Buckle Rachel L, Brown Lydia C, Aziz Imran
Academic Unit of Gastroenterology, Sheffield Teaching Hospitals NHS Foundation Trust, Sheffield, UK.
University of Sheffield, Sheffield, UK.
Neurogastroenterol Motil. 2024 Mar;36(3):e14733. doi: 10.1111/nmo.14733. Epub 2024 Jan 4.

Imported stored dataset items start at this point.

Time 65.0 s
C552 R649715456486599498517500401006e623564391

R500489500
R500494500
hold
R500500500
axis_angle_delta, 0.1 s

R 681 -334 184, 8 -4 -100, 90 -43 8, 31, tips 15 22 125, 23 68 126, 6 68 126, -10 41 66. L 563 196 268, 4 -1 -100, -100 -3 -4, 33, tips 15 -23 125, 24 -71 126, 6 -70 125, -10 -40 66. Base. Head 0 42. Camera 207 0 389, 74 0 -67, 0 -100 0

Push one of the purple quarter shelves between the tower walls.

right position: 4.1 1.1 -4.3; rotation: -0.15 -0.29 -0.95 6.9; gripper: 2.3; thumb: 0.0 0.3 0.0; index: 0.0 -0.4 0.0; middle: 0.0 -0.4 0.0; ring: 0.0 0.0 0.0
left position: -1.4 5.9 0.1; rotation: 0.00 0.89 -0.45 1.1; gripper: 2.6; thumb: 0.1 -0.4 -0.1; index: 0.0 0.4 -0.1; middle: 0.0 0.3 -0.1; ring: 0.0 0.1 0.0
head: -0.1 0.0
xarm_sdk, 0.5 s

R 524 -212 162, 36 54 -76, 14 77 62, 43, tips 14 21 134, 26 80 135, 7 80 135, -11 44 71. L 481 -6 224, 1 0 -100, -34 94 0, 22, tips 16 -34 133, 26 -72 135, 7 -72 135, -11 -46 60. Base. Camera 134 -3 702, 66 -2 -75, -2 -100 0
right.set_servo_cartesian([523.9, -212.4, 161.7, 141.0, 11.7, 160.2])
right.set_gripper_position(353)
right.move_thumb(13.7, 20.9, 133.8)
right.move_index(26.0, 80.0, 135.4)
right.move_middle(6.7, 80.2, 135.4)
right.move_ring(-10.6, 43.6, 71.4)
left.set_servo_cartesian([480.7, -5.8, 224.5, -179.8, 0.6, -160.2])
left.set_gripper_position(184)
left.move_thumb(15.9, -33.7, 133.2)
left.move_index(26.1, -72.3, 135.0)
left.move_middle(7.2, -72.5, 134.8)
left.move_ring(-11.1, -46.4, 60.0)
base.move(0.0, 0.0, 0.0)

BACKGROUND: Almost 80% of individuals with functional dyspepsia experience meal-related symptoms and are diagnosed with postprandial distress syndrome (PDS). However, studies evaluating dietary modifications in PDS are sparse. We performed a single-center randomized trial comparing reassurance and diagnostic explanation (RADE) with or without traditional dietary advice (TDA) in PDS. METHODS: Following a normal upper gastrointestinal endoscopy, individuals with PDS were randomized to a leaflet providing RADE ± TDA; the latter recommending small, regular meals and reducing the intake of caffeine/alcohol/fizzy drinks and high-fat/processed/spicy foods. Questionnaires were completed over 4 weeks, including self-reported adequate relief of dyspeptic symptoms, and the validated Leuven Postprandial Distress Scale (LPDS), Gastrointestinal Symptom Rating Scale, and Nepean Dyspepsia Index for quality of life. The primary endpoint(s) to define clinical response were (i) ≥50% adequate relief of dyspeptic symptoms and (ii) >0.5-point reduction in the PDS subscale of the LPDS (calculated as the mean scores for early satiety, postprandial fullness, and upper abdominal bloating). KEY RESULTS: Of the 53 patients with PDS, 27 were assigned RADE-alone and 26 to additional TDA. Baseline characteristics were similar between groups, with a mean age of 39 years, 70% female, 83% white British, and coexistent irritable bowel syndrome in 66%. The primary endpoints of (i) adequate relief of dyspeptic symptoms were met by 33% (n = 9) assigned RADE-alone versus 39% (n = 10) with TDA; p-value = 0.70, while (ii) a reduction of >0.5 points in the PDS subscale was met by 37% (n = 10) assigned RADE-alone versus 27% (n = 7) with TDA; p-value = 0.43. Response rates did not differ according to irritable bowel syndrome status. There were no significant between-group changes in the gastrointestinal symptom rating scale and dyspepsia quality of life. CONCLUSIONS & INFERENCES: This study of predominantly white British patients with PDS found the addition of TDA did not lead to significantly greater symptom reduction compared with RADE alone. Alternate dietary strategies should be explored in this cohort.
背景:近80%的功能性消化不良患者有与进餐相关的症状,被诊断为餐后不适综合征(PDS)。然而,评估PDS饮食调整的研究较少。我们进行了一项单中心随机试验,比较在PDS患者中给予安慰和诊断解释(RADE)加或不加传统饮食建议(TDA)的效果。 方法:在正常上消化道内镜检查后,PDS患者被随机分为接受提供RADE±TDA的宣传册组;TDA建议少食多餐,减少咖啡因/酒精/碳酸饮料以及高脂肪/加工/辛辣食物的摄入。在4周内完成问卷调查,包括自我报告的消化不良症状充分缓解情况,以及经过验证的鲁汶餐后不适量表(LPDS)、胃肠道症状评分量表和用于生活质量的内皮恩消化不良指数。定义临床反应的主要终点为:(i)消化不良症状充分缓解≥50%;(ii)LPDS的PDS子量表降低>0.5分(计算为早饱、餐后饱胀和上腹胀的平均得分)。 主要结果:53例PDS患者中,27例被分配至仅接受RADE组,26例被分配至接受额外TDA组。两组的基线特征相似,平均年龄39岁,70%为女性,83%为英国白人,66%同时患有肠易激综合征。主要终点方面,(i)仅接受RADE组中33%(n = 9)的患者消化不良症状得到充分缓解,接受TDA组为39%(n = 10);p值 = 0.70;而(ii)仅接受RADE组中37%(n = 10)的患者PDS子量表降低>0.5分,接受TDA组为27%(n = 7);p值 = 0.43。缓解率不因肠易激综合征状态而异。胃肠道症状评分量表和消化不良生活质量在组间无显著变化。 结论与推论:这项针对主要为英国白人PDS患者的研究发现,与仅接受RADE相比,添加TDA并未导致症状减轻更显著。应在该队列中探索其他饮食策略。